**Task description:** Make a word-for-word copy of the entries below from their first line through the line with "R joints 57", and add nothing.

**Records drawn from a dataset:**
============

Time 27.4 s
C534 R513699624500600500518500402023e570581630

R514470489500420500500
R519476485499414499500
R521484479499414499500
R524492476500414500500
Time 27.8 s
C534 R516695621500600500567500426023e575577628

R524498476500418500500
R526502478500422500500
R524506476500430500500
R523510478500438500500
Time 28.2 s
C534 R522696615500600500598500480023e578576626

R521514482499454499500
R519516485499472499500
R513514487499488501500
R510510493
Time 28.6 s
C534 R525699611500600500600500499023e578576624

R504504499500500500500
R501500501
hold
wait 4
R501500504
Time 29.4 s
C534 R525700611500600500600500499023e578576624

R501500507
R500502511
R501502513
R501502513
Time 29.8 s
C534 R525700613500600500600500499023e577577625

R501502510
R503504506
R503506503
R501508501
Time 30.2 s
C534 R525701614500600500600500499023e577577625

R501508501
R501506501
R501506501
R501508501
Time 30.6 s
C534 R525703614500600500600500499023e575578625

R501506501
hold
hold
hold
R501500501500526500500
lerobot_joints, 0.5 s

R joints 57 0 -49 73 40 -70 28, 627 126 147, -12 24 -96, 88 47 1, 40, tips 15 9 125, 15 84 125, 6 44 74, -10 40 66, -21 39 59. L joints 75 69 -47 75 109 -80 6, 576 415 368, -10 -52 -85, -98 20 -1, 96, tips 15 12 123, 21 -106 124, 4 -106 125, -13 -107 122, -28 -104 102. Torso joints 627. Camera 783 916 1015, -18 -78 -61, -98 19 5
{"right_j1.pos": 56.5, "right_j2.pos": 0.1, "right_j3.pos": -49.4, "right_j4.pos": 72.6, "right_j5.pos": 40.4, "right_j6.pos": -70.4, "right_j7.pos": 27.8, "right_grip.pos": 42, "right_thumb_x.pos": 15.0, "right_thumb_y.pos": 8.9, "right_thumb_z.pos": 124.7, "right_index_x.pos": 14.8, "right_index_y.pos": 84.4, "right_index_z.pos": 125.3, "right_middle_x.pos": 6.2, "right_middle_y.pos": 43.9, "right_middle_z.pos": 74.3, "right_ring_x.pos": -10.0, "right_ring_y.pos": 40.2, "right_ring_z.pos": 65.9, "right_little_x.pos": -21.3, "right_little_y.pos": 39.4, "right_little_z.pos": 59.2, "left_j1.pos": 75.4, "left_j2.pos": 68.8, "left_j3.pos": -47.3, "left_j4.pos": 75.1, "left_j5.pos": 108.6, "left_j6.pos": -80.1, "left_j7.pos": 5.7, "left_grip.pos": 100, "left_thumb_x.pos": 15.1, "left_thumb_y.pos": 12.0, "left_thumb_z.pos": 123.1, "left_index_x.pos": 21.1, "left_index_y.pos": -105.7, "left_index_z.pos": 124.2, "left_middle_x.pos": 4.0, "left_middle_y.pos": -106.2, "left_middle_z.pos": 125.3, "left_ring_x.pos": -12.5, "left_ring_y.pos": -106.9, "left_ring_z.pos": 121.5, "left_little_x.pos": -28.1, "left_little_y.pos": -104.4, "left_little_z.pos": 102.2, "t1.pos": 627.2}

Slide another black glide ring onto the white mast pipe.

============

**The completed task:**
Time 27.4 s
C534 R513699624500600500518500402023e570581630

R514470489500420500500
R519476485499414499500
R521484479499414499500
R524492476500414500500
Time 27.8 s
C534 R516695621500600500567500426023e575577628

R524498476500418500500
R526502478500422500500
R524506476500430500500
R523510478500438500500
Time 28.2 s
C534 R522696615500600500598500480023e578576626

R521514482499454499500
R519516485499472499500
R513514487499488501500
R510510493
Time 28.6 s
C534 R525699611500600500600500499023e578576624

R504504499500500500500
R501500501
hold
wait 4
R501500504
Time 29.4 s
C534 R525700611500600500600500499023e578576624

R501500507
R500502511
R501502513
R501502513
Time 29.8 s
C534 R525700613500600500600500499023e577577625

R501502510
R503504506
R503506503
R501508501
Time 30.2 s
C534 R525701614500600500600500499023e577577625

R501508501
R501506501
R501506501
R501508501
Time 30.6 s
C534 R525703614500600500600500499023e575578625

R501506501
hold
hold
hold
R501500501500526500500
lerobot_joints, 0.5 s

R joints 57 0 -49 73 40 -70 28, 627 126 147, -12 24 -96, 88 47 1, 40, tips 15 9 125, 15 84 125, 6 44 74, -10 40 66, -21 39 59. L joints 75 69 -47 75 109 -80 6, 576 415 368, -10 -52 -85, -98 20 -1, 96, tips 15 12 123, 21 -106 124, 4 -106 125, -13 -107 122, -28 -104 102. Torso joints 627. Camera 783 916 1015, -18 -78 -61, -98 19 5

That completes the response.